91 W. Va. 65 | W. Va. | 1922

POFFENBARGER, PRESIDENT:

A certificate from the Circuit Court of Ohio County, in this cause, calls for review of an interlocutory order entered *67in it, by which demurrers to the bill were overruled. The 59 plaintiffs consisting of 22 corporations, 8 partnership firms and 29 individuals, of the City of Wheeling, constitute a trades union and are, and, long before the matters complained of in their bill occurred, were associated together under the name, Building Construction Employers, and as such association, maintain an employment office in said city, established by them, on June 16, 1921, after the controversy arose between them and the defendant. Of the plaintiffs, 19 are contractors for wood work done on buildings and in planing mills; 10, for electrical work; 16, for plumbing ; 6, for bricklaying; 6, for tin and sheet metal work; and 1, for structural iron work. The 90 defendants named, consisL of 10 organizations of union labor, their officers, individual members and 31 individuals composing what is known as the “Committee of Action” appointed at a meeting of representatives of labor organizations held in the hall of the Ohio Yalley Trades and Labor Assembly, May 29, 1921, in pursuance of a call issued by the president and secretary of that organization, which, expressing no definite purpose, urged the officers and members of all labor organizations to attend and advised them that it was for their benefit.

The bill charges confederation and conspiracy on the part of the defendants, on and after the expiration of the wage contracts between the local labor organizations and their employers, the plaintiffs, March 31, 1921, and disagreement as to wage scales to be observed, to prevent the latter from executing their construction contracts and from obtaining other contracts and prosecuting their several and intimately related businesses, by misrepresentation, persuasion and intimidation through threats, violence, picketing, boycotting and otherwise, exercised upon their employees, persons desiring to take employment from them and other persons from whom they have taken construction contracts and still others from whom, they endeavor to obtain such contracts. Its prayer is for an injunction.

The grounds of demurrer assigned are: (1) misjoinder of plaintiffs; (2), misjoinder of defendants; (3), multifarious*68ness; (4), lack of specific charges of illegal conduct against the demurrants, the bricklayers union and some of its members; (5), lack of common or joint interest on the part of the plaintiffs; (6), disassoeiation or lack of legal relationship of the plaintiffs; (7), indefiniteness and uncertainty of allegation; and (8) want of equity. The instrument contains more than forty pages and sets forth the facts relied upon specifically and in detail.

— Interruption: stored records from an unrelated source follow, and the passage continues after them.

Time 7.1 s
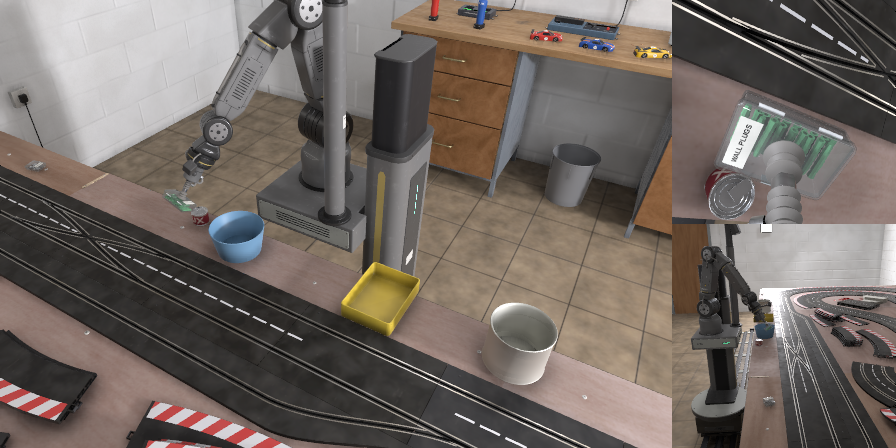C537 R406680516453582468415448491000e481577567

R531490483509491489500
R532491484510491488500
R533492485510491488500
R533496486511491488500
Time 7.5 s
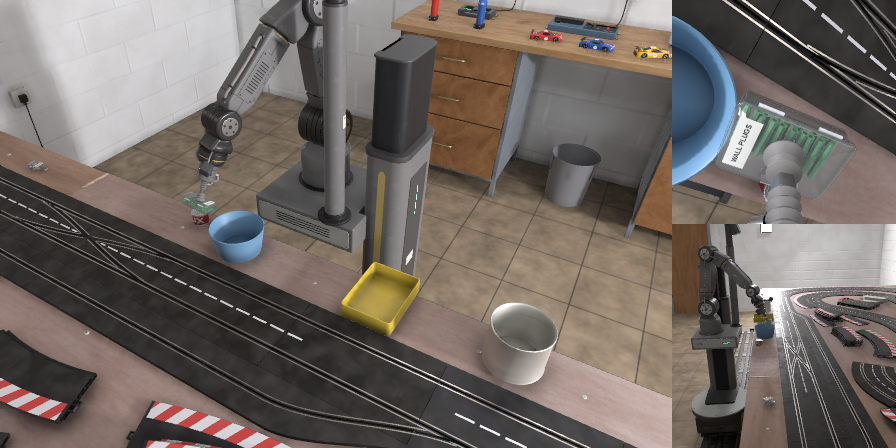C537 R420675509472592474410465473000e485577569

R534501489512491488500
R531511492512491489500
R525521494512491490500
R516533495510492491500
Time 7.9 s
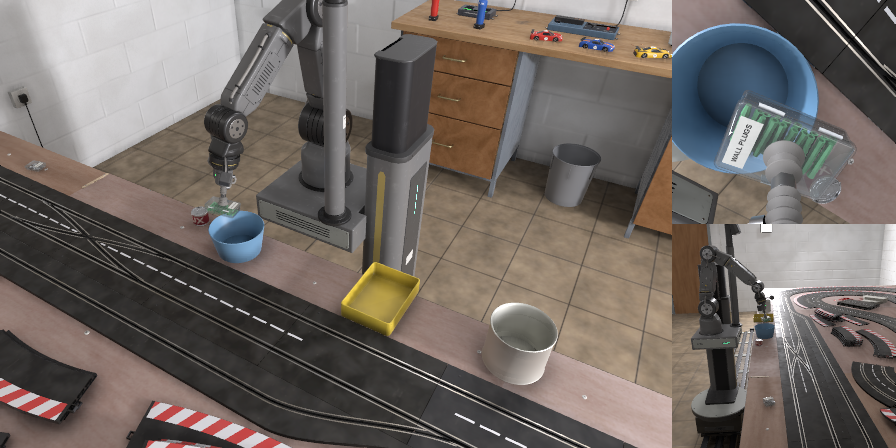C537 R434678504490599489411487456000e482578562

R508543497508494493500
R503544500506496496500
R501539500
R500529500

According to the allegations of the bill, the employment agency is a joint enterprise in which all of the plaintiffs are directly interested. In that they have not merely a common interest but a joint interest, and it is a lawful institution or enterprise. Moreover, it possesses an element of value to them. Through its maintenance and operation, they are in communication with the employment seeking labor of the country, union and non-union. The necessary supply of labor for such a community as the City of Wheeling and its neighboring territory is a matter of very great magnitude. To obtain it within and from without the territory, involves a vast amount of solicitation and encouragement by advertising, correspondence, payment of transportation and otherwise, which can be accomplished more efficiently and economically by joint action than by separate- and distinct action on the part of the employers. Unlawful, wrongful, repeated and constant interference with it to such an extent as materially to impair its efficiency constitutes more than one ground for interposition of the preventive remedy in equity. Almost innumerable actions at law would be necessary to vindication of the rights of the owners of the agency, and none of them would be adequate. The injury is irreparable in character, because it would be impossible to estimate the damages with any degree of certainty.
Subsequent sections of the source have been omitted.